Learning Algorithms for Hybrid Dynamical Systems using Experimental Data

Principal Investigator(s): 
Prof. Ricardo Sanfelice (UCSC)
Executive Summary: 

The objective of this work is to generate new fundamental science for hybrid dynamical systems that enables systematic design of algorithms for learning the parameters, dynamics, and constraints of such complex systems, using experimental data. Hybrid systems are dynamical systems with intertwined continuous and discrete behavior. Hybrid controllers are algorithms that involve logic variables, timers, memory states, along with the associated decision-making logic. The combination of such mixed behavior, both in the system to control and in the algorithms, is embodied in key future engineering systems. The future autonomous systems will have variables that change continuously according to physics laws, exhibit jumps due to controlled switches, replanning of maneuvers, on-the-fly redesign, and failures, while the control algorithms require logic to adapt to such abrupt changes. Hybrid behavior also emerges in such engineering systems due to their complexity.

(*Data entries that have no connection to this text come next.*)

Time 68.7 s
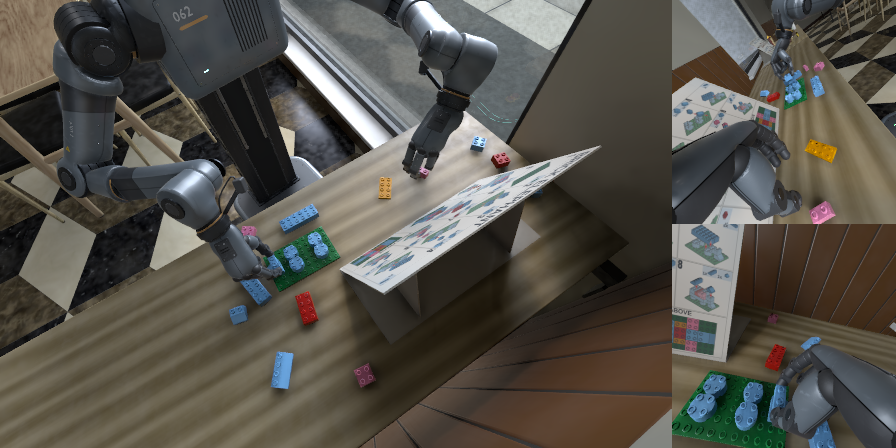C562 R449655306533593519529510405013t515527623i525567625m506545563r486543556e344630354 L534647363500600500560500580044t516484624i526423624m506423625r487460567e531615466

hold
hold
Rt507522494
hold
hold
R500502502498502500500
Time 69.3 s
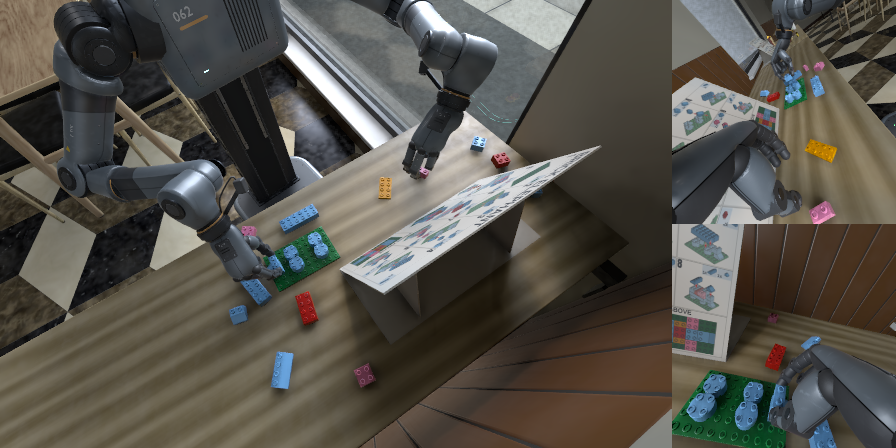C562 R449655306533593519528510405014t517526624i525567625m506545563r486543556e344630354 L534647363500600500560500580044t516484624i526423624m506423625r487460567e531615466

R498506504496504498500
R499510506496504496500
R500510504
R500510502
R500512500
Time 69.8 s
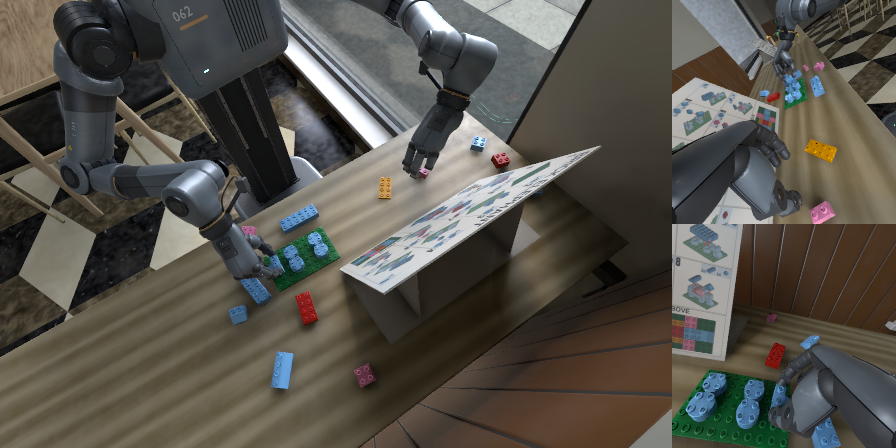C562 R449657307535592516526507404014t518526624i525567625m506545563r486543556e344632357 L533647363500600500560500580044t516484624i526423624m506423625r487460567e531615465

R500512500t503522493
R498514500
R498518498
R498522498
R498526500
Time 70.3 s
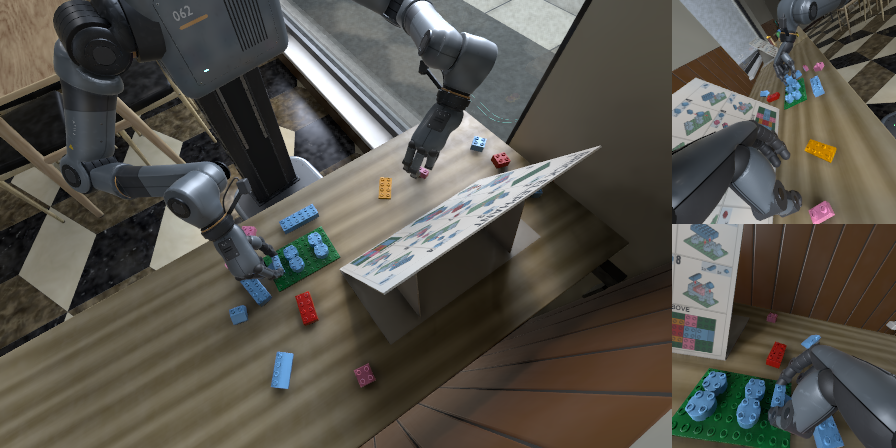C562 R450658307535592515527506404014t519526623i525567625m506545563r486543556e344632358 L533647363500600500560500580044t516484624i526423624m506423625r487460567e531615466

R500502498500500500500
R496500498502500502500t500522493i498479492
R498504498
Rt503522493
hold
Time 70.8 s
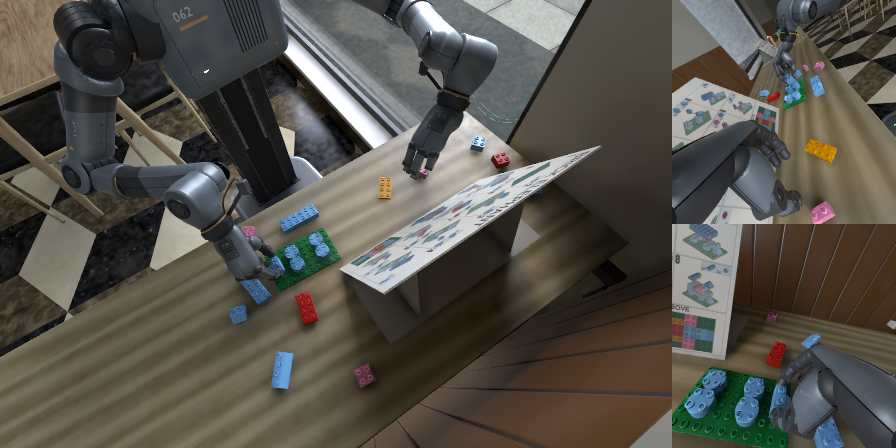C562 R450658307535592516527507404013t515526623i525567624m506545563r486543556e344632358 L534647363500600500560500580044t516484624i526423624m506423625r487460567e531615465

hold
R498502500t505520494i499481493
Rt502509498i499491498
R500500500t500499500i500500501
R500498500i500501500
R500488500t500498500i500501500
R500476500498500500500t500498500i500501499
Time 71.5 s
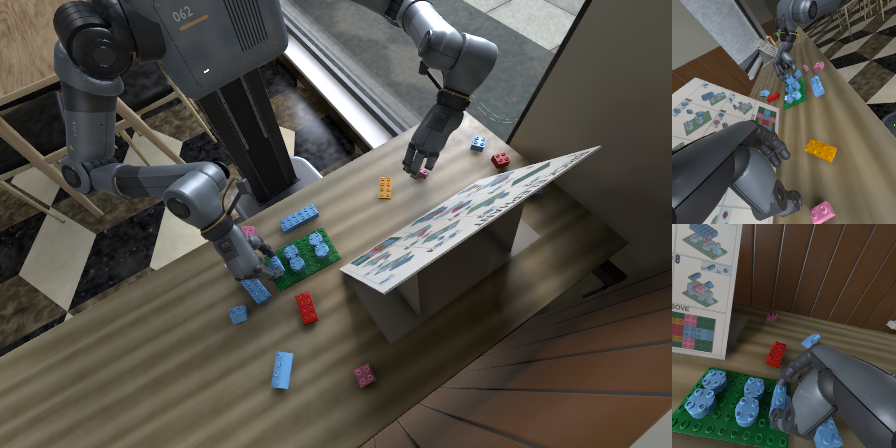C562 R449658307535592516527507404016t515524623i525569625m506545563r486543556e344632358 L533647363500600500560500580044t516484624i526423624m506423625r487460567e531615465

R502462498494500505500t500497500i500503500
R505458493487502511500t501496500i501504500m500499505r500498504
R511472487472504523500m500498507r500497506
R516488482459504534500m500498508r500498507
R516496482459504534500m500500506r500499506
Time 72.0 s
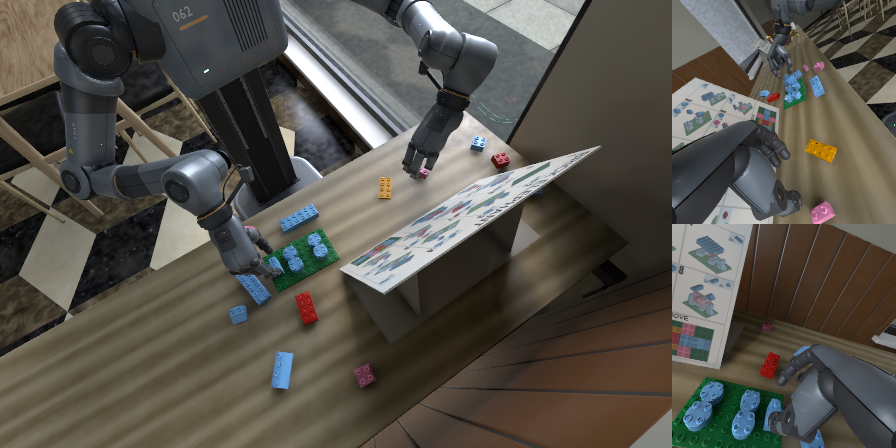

In fact, communication events, abrupt changes in connectivity, and the cyber-physical interaction between vehicles, humans, robots, their environment, and communication networks lead to impulsive behavior that interacts with physics and computing. The intellectual impact of the proposed research plan stems from a novel use of hybrid control theory, one that leads to experimental data-driven learning algorithms for hybrid systems that are not only robust but also optimal. The proposed combination of hybrid control and optimization in- formed by real-time data exploits–in a holistic manner–key robust stabilization capabilities of hybrid feedback control and optimality guarantees of receding horizon control for com- plex autonomous systems of interest to AFOSR that are part of the broad mission of the DoD.